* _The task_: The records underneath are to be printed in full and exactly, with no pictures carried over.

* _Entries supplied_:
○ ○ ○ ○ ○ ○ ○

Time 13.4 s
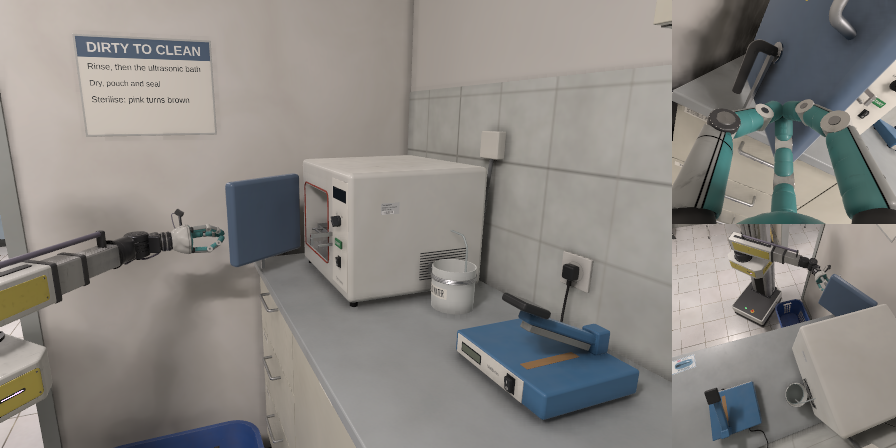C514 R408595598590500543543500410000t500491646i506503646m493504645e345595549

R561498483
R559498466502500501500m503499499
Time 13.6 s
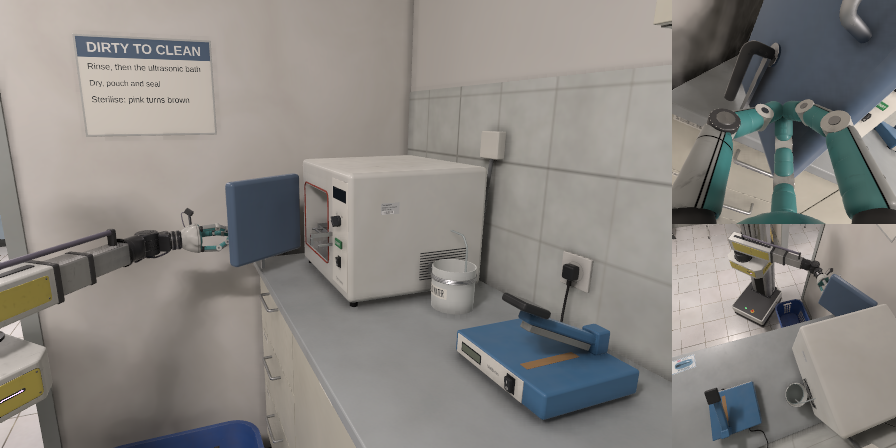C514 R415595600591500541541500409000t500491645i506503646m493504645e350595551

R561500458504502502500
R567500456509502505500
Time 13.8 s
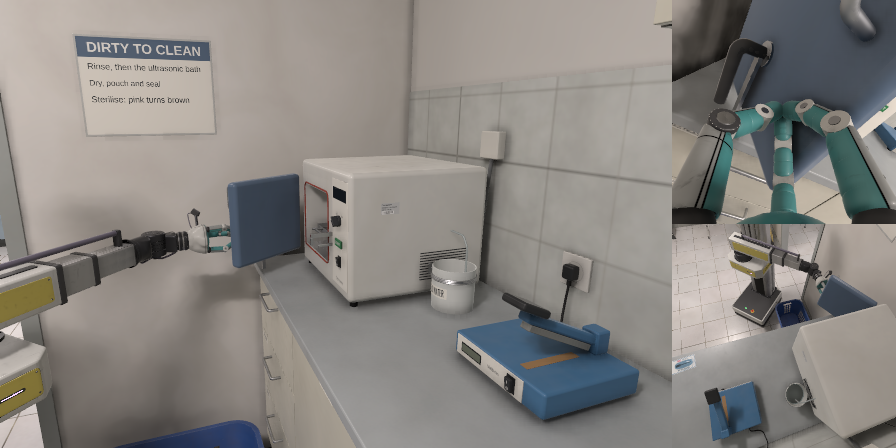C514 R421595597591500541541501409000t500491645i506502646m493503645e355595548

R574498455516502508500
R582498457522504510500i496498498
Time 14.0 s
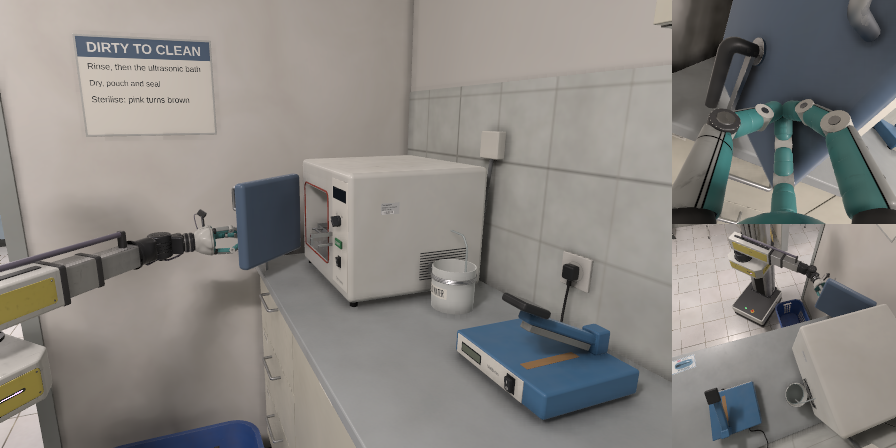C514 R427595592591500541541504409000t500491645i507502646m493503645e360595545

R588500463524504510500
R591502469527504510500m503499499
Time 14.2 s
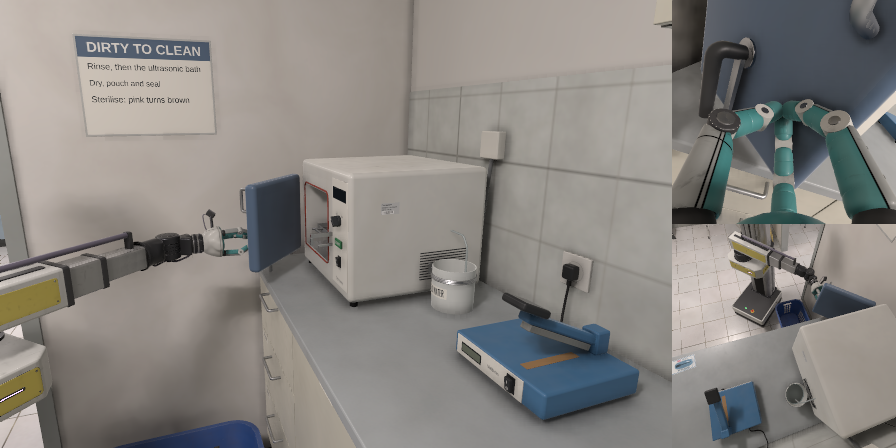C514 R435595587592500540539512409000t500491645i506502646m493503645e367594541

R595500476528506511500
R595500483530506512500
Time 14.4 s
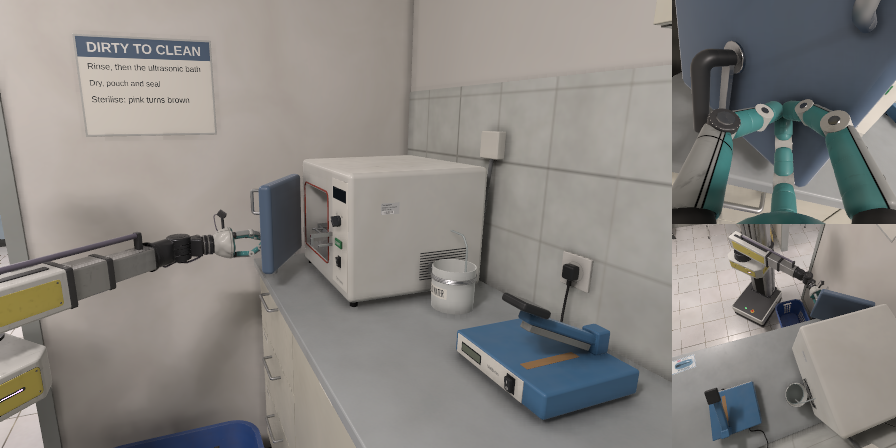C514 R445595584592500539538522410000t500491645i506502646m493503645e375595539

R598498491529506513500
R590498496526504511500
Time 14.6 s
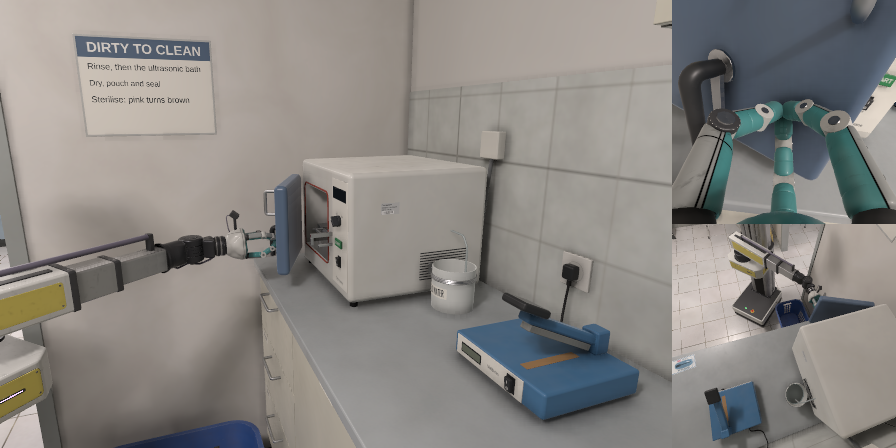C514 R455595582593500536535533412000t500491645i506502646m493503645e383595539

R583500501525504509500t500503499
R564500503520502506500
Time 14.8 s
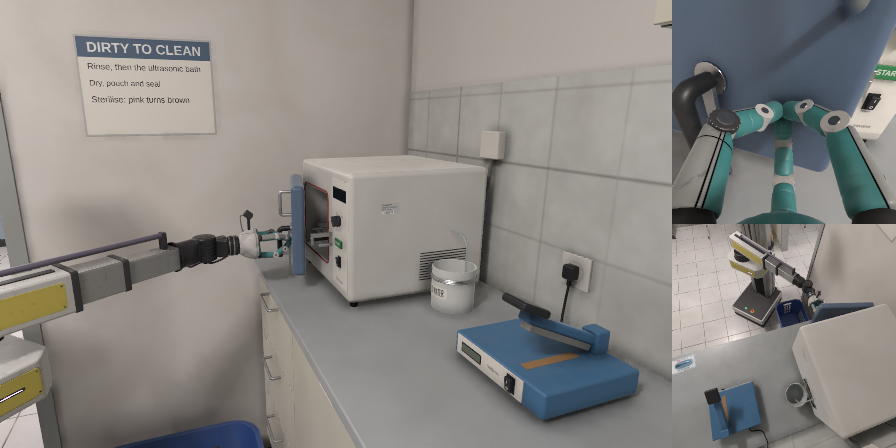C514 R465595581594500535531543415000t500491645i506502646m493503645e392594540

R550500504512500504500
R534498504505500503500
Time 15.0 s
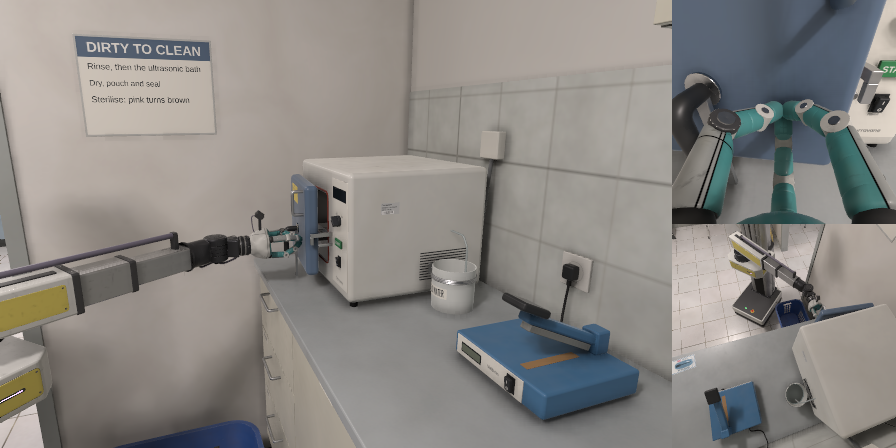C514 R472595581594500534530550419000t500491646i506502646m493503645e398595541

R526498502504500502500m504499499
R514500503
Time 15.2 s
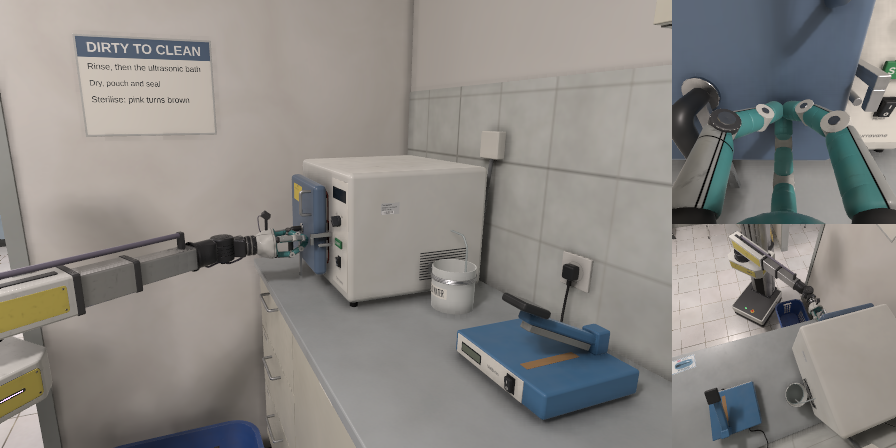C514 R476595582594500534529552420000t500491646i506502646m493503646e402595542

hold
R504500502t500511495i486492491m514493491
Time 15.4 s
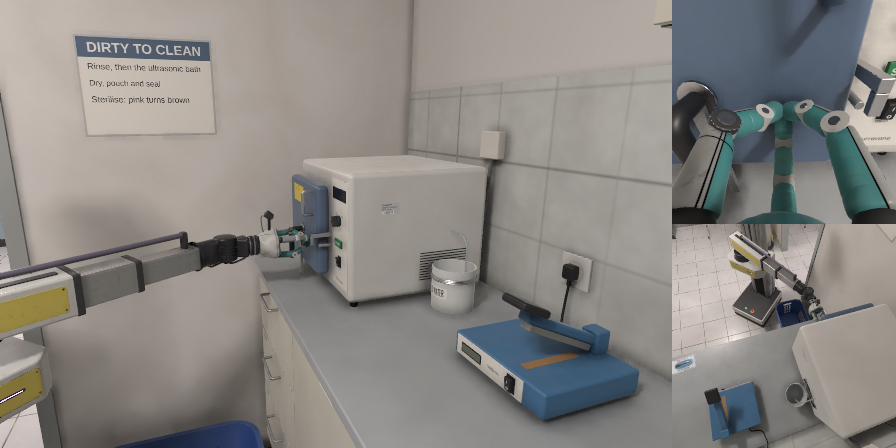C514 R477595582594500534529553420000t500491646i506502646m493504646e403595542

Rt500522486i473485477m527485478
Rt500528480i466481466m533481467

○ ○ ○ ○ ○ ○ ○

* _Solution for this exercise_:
Time 13.4 s
C514 R408595598590500543543500410000t500491646i506503646m493504645e345595549

R561498483
R559498466502500501500m503499499
Time 13.6 s
C514 R415595600591500541541500409000t500491645i506503646m493504645e350595551

R561500458504502502500
R567500456509502505500
Time 13.8 s
C514 R421595597591500541541501409000t500491645i506502646m493503645e355595548

R574498455516502508500
R582498457522504510500i496498498
Time 14.0 s
C514 R427595592591500541541504409000t500491645i507502646m493503645e360595545

R588500463524504510500
R591502469527504510500m503499499
Time 14.2 s
C514 R435595587592500540539512409000t500491645i506502646m493503645e367594541

R595500476528506511500
R595500483530506512500
Time 14.4 s
C514 R445595584592500539538522410000t500491645i506502646m493503645e375595539

R598498491529506513500
R590498496526504511500
Time 14.6 s
C514 R455595582593500536535533412000t500491645i506502646m493503645e383595539

R583500501525504509500t500503499
R564500503520502506500
Time 14.8 s
C514 R465595581594500535531543415000t500491645i506502646m493503645e392594540

R550500504512500504500
R534498504505500503500
Time 15.0 s
C514 R472595581594500534530550419000t500491646i506502646m493503645e398595541

R526498502504500502500m504499499
R514500503
Time 15.2 s
C514 R476595582594500534529552420000t500491646i506502646m493503646e402595542

hold
R504500502t500511495i486492491m514493491
Time 15.4 s
C514 R477595582594500534529553420000t500491646i506502646m493504646e403595542

Rt500522486i473485477m527485478
Rt500528480i466481466m533481467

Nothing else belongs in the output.